The subway had signs, and Eight Antidote knew the map—who didn’t know the map?—and even if he didn’t, his cloudhook would. The subway, he decided, made sense. Loud, fast-moving, uncomfortable sense, but sense. If he waited on this platform or that one, the timetables would show when the next train would arrive, and where it was going, and it did arrive then, and went where it was supposed to. That was the subway algorithm doing its work. He switched lines twice—terrified the first time, gleeful the second. He could do this. He absolutely could. It was so much easier than being in Three Azimuth’s office that he didn’t even mind when people walked in front of him and almost tripped him because he was too short for them to have noticed.
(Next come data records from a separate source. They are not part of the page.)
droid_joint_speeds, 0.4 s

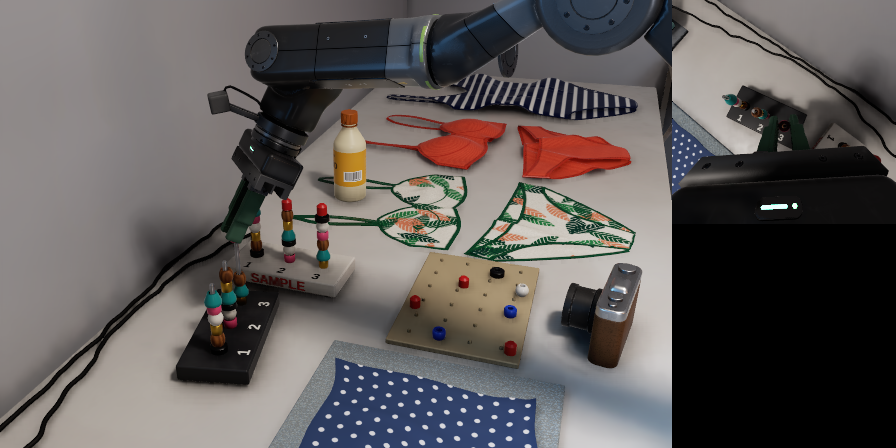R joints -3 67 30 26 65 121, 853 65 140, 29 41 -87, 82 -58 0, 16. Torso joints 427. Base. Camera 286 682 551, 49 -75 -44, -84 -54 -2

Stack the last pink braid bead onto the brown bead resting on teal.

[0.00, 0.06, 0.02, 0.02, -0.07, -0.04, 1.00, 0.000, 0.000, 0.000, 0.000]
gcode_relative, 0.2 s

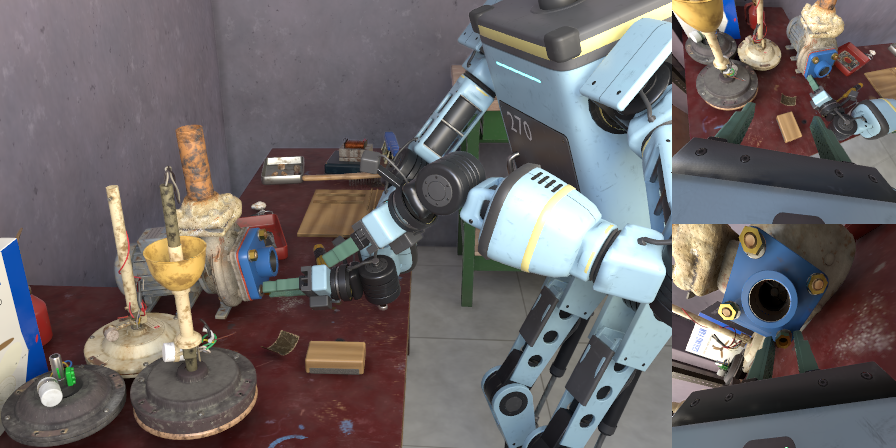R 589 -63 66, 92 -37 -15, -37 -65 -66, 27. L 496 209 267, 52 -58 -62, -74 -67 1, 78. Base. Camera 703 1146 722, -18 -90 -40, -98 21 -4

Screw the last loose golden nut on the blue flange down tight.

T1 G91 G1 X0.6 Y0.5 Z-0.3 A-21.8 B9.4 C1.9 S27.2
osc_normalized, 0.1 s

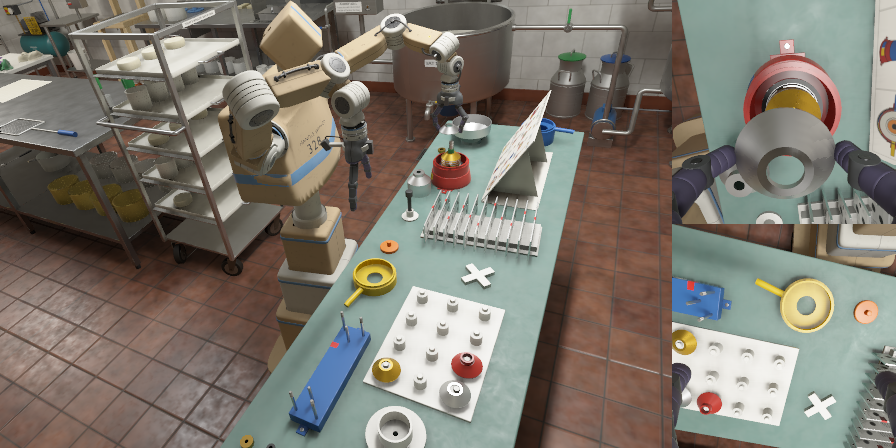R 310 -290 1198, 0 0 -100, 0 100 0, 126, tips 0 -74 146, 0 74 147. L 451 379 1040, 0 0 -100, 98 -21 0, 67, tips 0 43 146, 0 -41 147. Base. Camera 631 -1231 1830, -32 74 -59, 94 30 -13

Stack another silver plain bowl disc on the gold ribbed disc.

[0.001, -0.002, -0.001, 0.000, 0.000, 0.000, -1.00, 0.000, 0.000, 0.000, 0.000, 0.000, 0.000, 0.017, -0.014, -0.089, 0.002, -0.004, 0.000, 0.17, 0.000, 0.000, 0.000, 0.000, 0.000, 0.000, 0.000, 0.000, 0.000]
And then he was in Inmost Province Spaceport, and he wasn’t sure he could do it after all. The subway was one thing. The spaceport was another thing altogether. There were even more people, and they were milling around looking at arrival and departure holos, clutching suitcases or pushing baggage carts taller than he was. The vaulted ceilings of the spaceport took all their conversations and made them into a wave of noise, a clattering that got itself mixed in with the cheerful holo jingles of food kiosks, all trying to get him to buy SNACK CAKES: LYCHEE FLAVOR! as well as SQUID STICKS: JUST IMPORTED! He felt sick to his stomach. He usually loved squid sticks, and right now he thought he was going to scream, or maybe cry, because everything was so loud, and he never really wanted to eat anything ever again, squid sticks included. How was he going to find the Flower Weave in all of this?
He ducked into a quieter side corridor, where people were moving in one direction or another instead of wandering around without any patterns at all, and sat down on a bench. He wanted to pull his knees up to his chest and hide behind them. But that was what a really little kid would do. He tried to think. He was the ninety-percent clone of the Emperor Six Direction, who was supposed to have been one of the most intelligent Emperors who ever started out as a soldier, so he should be able to think of something.